It's a special time where we bond as mother and daughter type people.

It's also a time where my sister and I repeatedly remind her of the horrifying shit we did as teenagers that she never knew about until now.

"Remember how the front window broke and we said we'd never climbed through it before?"

"Check out this scar. You never saw this cause I fell on a rusty nail one time."

"Remember that time you asked why the vodka tasted like half of it had been replaced with water?"

I'm kidding on some of those. I'll let you pick which ones.

It's also a time where we are reminded that we are women. And women in our family talk. A lot. About very inappropriate things. Get enough beer in several of them, and the night never ends. Luckily, a lot of the adults are getting up there in age and beer is no longer necessary for an amusing afternoon.

We went to the Sizzler today. I was reminded twice that my meal was free so I should stop bitching about it. I'll point out that I wasn't bitching, I was saying "I told you so". There's a big difference.

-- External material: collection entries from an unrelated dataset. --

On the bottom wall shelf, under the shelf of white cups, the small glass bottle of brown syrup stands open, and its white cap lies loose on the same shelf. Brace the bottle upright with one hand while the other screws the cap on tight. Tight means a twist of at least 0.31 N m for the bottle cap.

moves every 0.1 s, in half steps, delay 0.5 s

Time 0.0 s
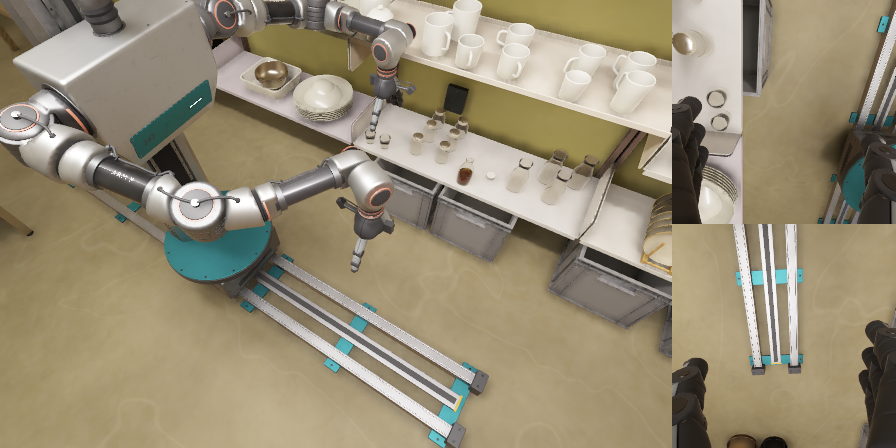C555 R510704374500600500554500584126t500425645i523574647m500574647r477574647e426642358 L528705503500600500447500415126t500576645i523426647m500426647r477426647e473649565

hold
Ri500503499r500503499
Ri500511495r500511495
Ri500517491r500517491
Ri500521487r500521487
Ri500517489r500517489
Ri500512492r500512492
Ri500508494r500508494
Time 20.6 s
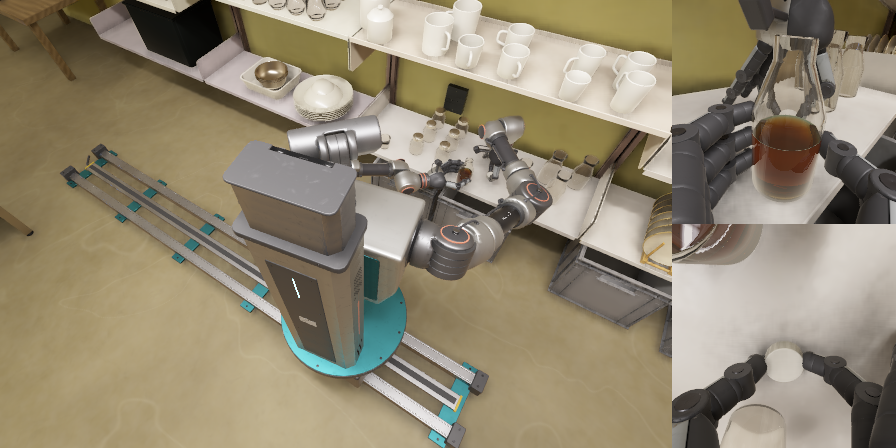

The three of us sat there in the restaurant: one senial old woman, one hormonally charged pregnant woman, and one hot tempered redhead going through caffeine withdrawals. We made a bit of a scene.


Here is a list of things that may or may not have been said  
(and I'm not saying who said what)
  • Doesn't anyone speak English in this place?
  • You've got boobs!
  • I was checking the buffet for flies before I decided to eat here.
  • Yes we're going up for seconds, she's two people and I'm fat and hungry.
  •  . . . and then she found a condom under the doily!
  • Yeah, he couldn't walk for days.
  • I practically went into heat. Four times a day!
  • I thought men had erections all day long.
  • No, she threw out all of her sex toys.
  • Women on the television lie. No one likes giving oral sex.
  • Oh everyone knew Grandma was a wild woman in her days.
I won't lie. People stared. 

28 comments:

Me said...

I'd like to disagree with the second to last one!
My parents were once horrified to hear that my sister and i spent years warming our blankets, pillows, and highly flamable dressing gowns, on the heater in our room! Yes, quite literally lying them on it.

Untypically Jia said...

Haha! Well the conversation went into great detail after that part, but really, I think my blog is inappropriate enough these days! LOL!

And it never caught fire? Wow . . . you guys were good. That takes talent.

Shandy said...

Oh wow. This sounds like one of my family conversation, only you need more flatulence.
Thanks for stopping by my blog, I'm so following you know.

Stephanie S said...

I want to hang out with you girls! Sounds like fun :)

Stacey said...

Hilarious!
I don't think my parents enjoy family dinners much anymore because my brother and I end up sharing all the crap we did as kids/teenagers they never knew about...I think they are slightly horrified that they missed so much.

Amber said...

Haha that's hilarious "Women on TV lie, no one likes giving oral sex" I love it, too funny!

Aleks Nearing said...

Hahaha :) Wish I had been sitting at the table next to you all. Or not :)

gina said...

Ugh. My family would never have this conversation. (that's a bad thing) I was raised in a very "proper" (read: boring) household, and we were never to talk of "inappropriate subjects". Thus, my sister who has two children and has been married for three years still blushes if anybody mentions anything sexual.

How liberating it was when I met my husband's family and they actually TALKED to each other about whatever they wanted to talk about at the time.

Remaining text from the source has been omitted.